Logical Query Optimization

Transform a logical plan into an equivalent logical plan using pattern matching rules

Some selection optimizations include:

Predicate Pushdown - Perform filters as early as possible
Reorder predicates so that the DBMS applies the most selective one first.
Split Conjunctive Predicates - Breakup a complex predicate and pushing it down.

Some projection optimizations include:

Perform projections as early as possible to create smaller tuples and reduce intermediate results (projection pushdown)
Project out all attributes except the ones requested or requires.
Optimization from projection pushdown depends on number of columns

Cost-Based Query Optimization

After performing rule-based rewriting, the DBMS will enumerate different plans for the query and estimate their costs. It then chooses the best plan for the query after exhausting all plans or some timeout.

Cost Estimations

DBMS’s use cost models to estimate the cost of executing a plan. These models evaluate equivalent plans for a query to help the DBMS select the most optimal one.

The cost of a query depends on several underlying metrics split between physical and logical costs, including:

CPU: small cost, but tough to estimate
Disk I/O: the number of block transfers
Memory: the amount of DRAM used.
Network: the number of messages sent.

Exhaustive enumeration of all valid plans for a query is much too slow for an optimizer to perform. For joins alone, which are commutative and associative, there are $4^n$ different orderings of every n-way join. Optimizers must limit their search space in order to work efficiently

To approximate costs of queries, DBMS’s maintain internal statistics about tables, attributes, and indexes in their internal catalogs.
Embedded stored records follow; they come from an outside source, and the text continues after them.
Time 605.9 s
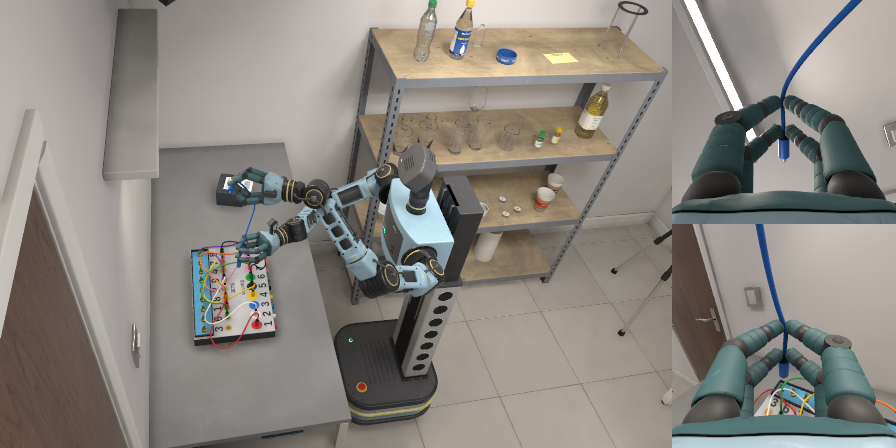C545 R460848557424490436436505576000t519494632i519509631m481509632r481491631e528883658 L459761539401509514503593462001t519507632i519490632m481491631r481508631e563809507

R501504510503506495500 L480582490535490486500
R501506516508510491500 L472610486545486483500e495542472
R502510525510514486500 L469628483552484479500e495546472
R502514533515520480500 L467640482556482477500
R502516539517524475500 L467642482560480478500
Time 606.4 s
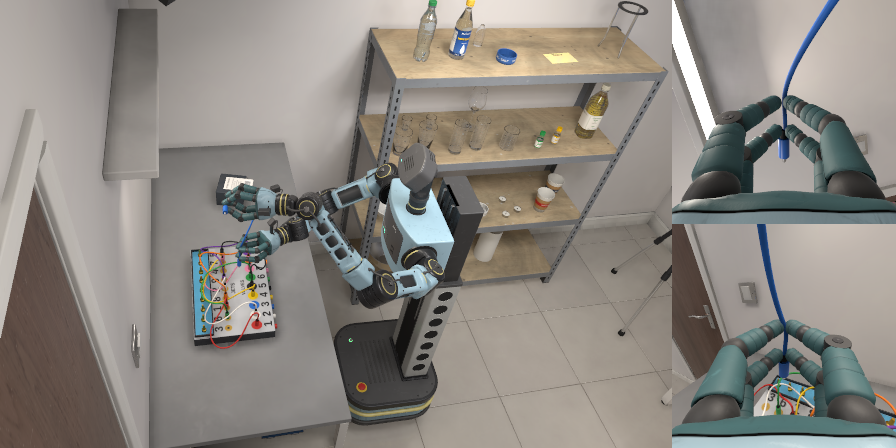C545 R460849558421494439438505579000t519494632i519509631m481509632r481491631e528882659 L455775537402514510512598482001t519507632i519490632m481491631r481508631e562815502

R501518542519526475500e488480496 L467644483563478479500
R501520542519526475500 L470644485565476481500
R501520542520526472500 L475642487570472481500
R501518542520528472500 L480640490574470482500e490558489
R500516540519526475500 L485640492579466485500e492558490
Different systems maintain these statistics in different ways. Most systems attempt to avoid on-the-fly computation by maintaining an internal table of statistics. These internal tables may then be updated in the background.

For each relation R, the DBMS maintains the following information:

$N_R$ : Number of tuples in R
$V(A, R)$ : Number of distinct values of attribute A

With the information listed above, the optimizer can derive the selection cardinality SC(A, R)statistic. The selection cardinality is the average number of records with a value for an attribute A given $\frac{N_R}{V(A, R)}$ Note that this assumes data uniformity. This assumption is often incorrect, but it simplifies the optimization process

Selection Statistics

The selection cardinality can be used to determine the number of tuples that will be selected for a given input

Equality predicates on unique keys are simple to estimate (see Figure 4).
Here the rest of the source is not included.